“When what you think, feel, say, and do are all the same, you're in alignment -and that’s where the magic happens.” — Jillienne Bradford
Messy healing. Loud truth. Welcome to the lab.
(You don’t need to have it all together. You just need to show up.) 💜
Live Your Truth Lab is more than a website.
It’s a living, breathing space for healing, self-discovery, creativity, growth, and honest conversations.
This is not the polished version of healing.
This is the real version.
The nervous-system-overloaded version.
The crying-in-the-car version.
The laughing-through-the-trauma version.
The “I’m trying my best” version.
Here, we explore psychology, neuroscience, trauma, identity, emotions, relationships, music, humor, and personal growth through interactive tools, reflections, storytelling, community conversations, creative projects, and real-life experiences.
Because healing isn’t something you just read about.
It’s something you live through.
🎭 This space blends deep healing with humanity.
We believe growth can look like therapy, journaling, playlists, dark humor, boundaries, grief, nervous system regulation, uncomfortable truths, and finally saying the thing you were never allowed to say out loud.

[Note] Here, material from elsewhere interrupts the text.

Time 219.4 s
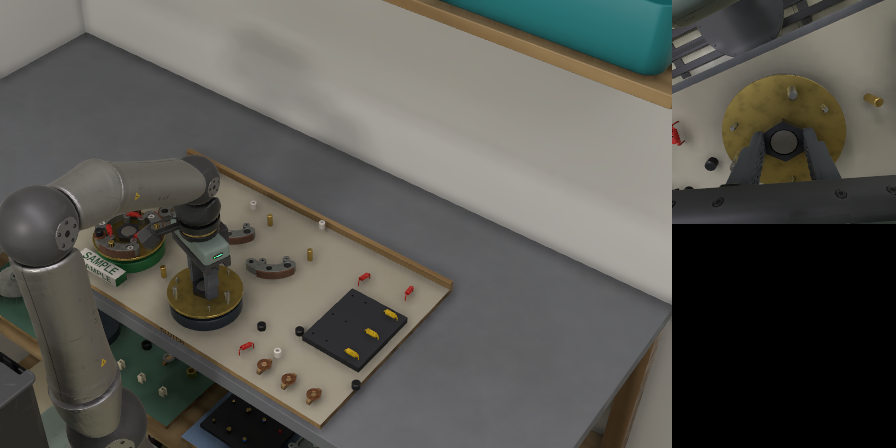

🌎 This is a space for the misfits, seekers, overthinkers, survivors, deep feelers, and truth-tellers.
You do not need to be fully healed to belong here.
You just need to be real.
Where the Magic Happened
My Bedroom Became My Sanctuary
Ironically… the magic happened in the same room where I almost disappeared.

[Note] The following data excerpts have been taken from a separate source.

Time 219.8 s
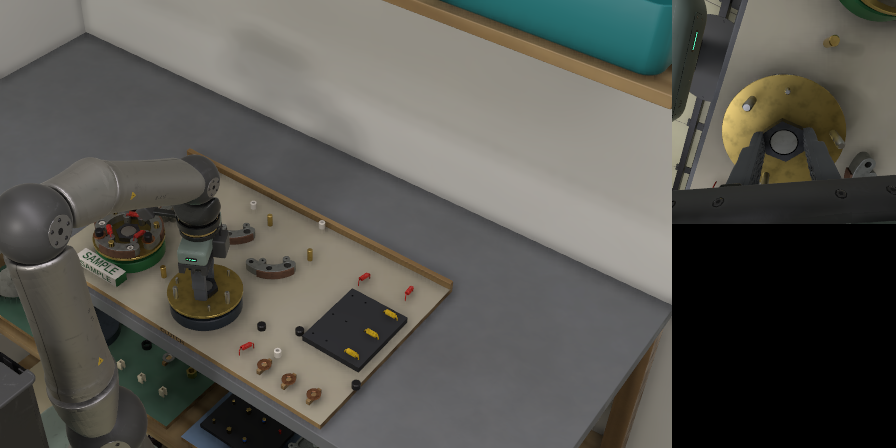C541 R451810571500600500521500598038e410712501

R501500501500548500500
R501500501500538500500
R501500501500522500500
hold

My bedroom became my therapy office.
My classroom.
My grief chamber.
My nervous system recovery unit.
My rebirth.
Because the truth is:
Therapy helped.
Medication helped.
But neither one climbed inside my life and changed it for me.
The grief stayed.
The trauma stayed.
And the emptiness still echoed through the walls at night.

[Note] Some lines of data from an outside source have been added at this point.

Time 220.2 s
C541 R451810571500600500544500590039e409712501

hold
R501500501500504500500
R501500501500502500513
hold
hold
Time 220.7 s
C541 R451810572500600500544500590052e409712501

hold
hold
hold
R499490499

Until one day, I realized something terrifying and freeing at the same time:
“I was the one I had been waiting for.”
So I stopped waiting for permission.
Stopped begging to be understood.
Stopped shrinking myself to make other people comfortable.
And I started telling the truth.
My truth.
Loudly. Messily. Publicly.
My Facebook page became my journal, my manifestation board, my scream into the void, and eventually… my lighthouse.
Some days it was a breakdown.
Some days it was a breakthrough.
Most days it was both at the same time.
And somewhere between the late-night posts, the music blasting through speakers, the psychology rabbit holes, the tears, the dark humor, and the tiny moments of self-awareness…
my bedroom stopped feeling like a prison.